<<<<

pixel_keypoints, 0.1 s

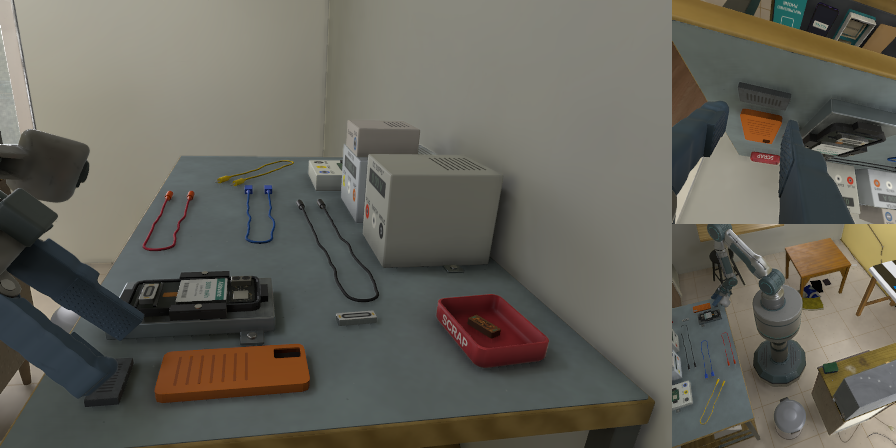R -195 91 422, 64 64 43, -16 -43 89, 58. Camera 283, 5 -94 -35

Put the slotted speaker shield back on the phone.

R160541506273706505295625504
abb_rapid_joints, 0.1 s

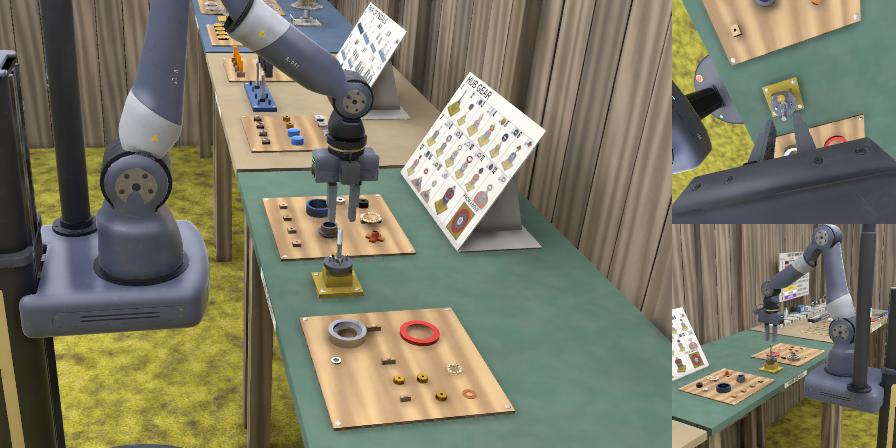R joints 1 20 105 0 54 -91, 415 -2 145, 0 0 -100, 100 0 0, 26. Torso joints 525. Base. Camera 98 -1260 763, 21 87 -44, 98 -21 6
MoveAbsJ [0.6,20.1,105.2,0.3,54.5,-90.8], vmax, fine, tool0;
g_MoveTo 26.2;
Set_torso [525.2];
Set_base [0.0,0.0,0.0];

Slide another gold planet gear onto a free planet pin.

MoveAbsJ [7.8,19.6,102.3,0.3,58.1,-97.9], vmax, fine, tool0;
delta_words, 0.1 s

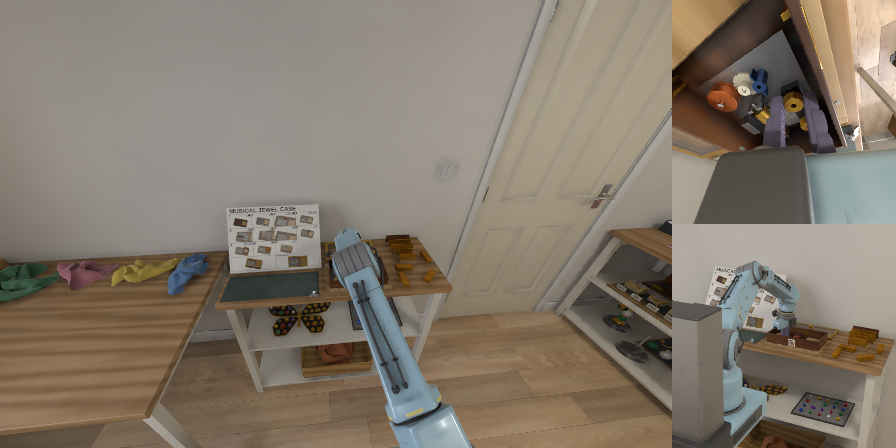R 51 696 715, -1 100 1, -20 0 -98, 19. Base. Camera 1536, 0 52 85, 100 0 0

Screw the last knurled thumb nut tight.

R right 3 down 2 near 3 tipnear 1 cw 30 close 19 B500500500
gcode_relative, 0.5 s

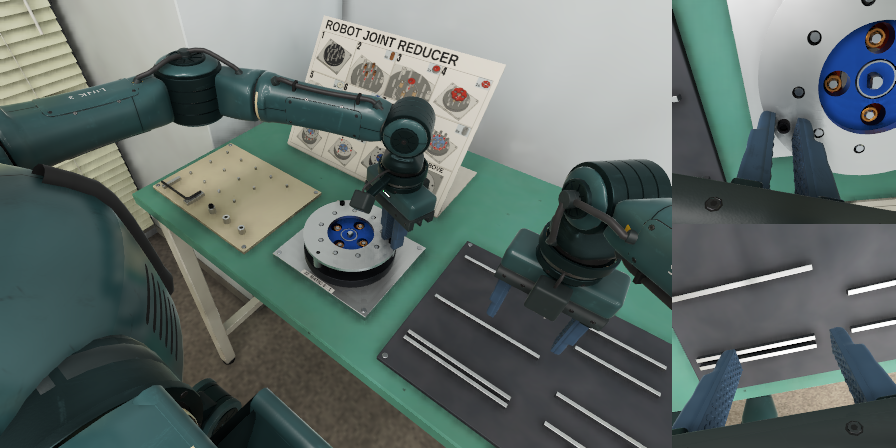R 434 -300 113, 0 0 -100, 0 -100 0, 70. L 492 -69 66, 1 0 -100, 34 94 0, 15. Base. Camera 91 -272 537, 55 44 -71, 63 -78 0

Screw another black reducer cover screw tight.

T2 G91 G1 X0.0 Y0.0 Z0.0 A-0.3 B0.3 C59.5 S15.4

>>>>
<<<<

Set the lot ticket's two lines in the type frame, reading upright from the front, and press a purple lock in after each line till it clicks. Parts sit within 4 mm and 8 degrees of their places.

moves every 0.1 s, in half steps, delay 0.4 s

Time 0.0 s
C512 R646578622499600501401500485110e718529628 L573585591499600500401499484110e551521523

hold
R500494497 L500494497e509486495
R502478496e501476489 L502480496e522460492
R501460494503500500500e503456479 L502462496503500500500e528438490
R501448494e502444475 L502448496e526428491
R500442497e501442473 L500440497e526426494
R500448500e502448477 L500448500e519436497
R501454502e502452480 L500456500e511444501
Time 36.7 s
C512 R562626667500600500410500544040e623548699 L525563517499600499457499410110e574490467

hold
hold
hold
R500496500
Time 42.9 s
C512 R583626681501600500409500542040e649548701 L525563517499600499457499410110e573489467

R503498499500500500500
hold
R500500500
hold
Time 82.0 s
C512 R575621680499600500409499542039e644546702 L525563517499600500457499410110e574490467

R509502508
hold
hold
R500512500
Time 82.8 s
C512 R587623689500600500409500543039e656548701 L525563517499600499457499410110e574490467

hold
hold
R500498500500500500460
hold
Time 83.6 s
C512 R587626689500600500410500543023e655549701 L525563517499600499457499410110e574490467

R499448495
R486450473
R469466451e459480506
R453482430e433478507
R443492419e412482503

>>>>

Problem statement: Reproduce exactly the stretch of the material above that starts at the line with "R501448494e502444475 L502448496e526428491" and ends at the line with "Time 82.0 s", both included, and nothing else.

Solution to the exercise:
R501448494e502444475 L502448496e526428491
R500442497e501442473 L500440497e526426494
R500448500e502448477 L500448500e519436497
R501454502e502452480 L500456500e511444501
Time 36.7 s
C512 R562626667500600500410500544040e623548699 L525563517499600499457499410110e574490467

hold
hold
hold
R500496500
Time 42.9 s
C512 R583626681501600500409500542040e649548701 L525563517499600499457499410110e573489467

R503498499500500500500
hold
R500500500
hold
Time 82.0 s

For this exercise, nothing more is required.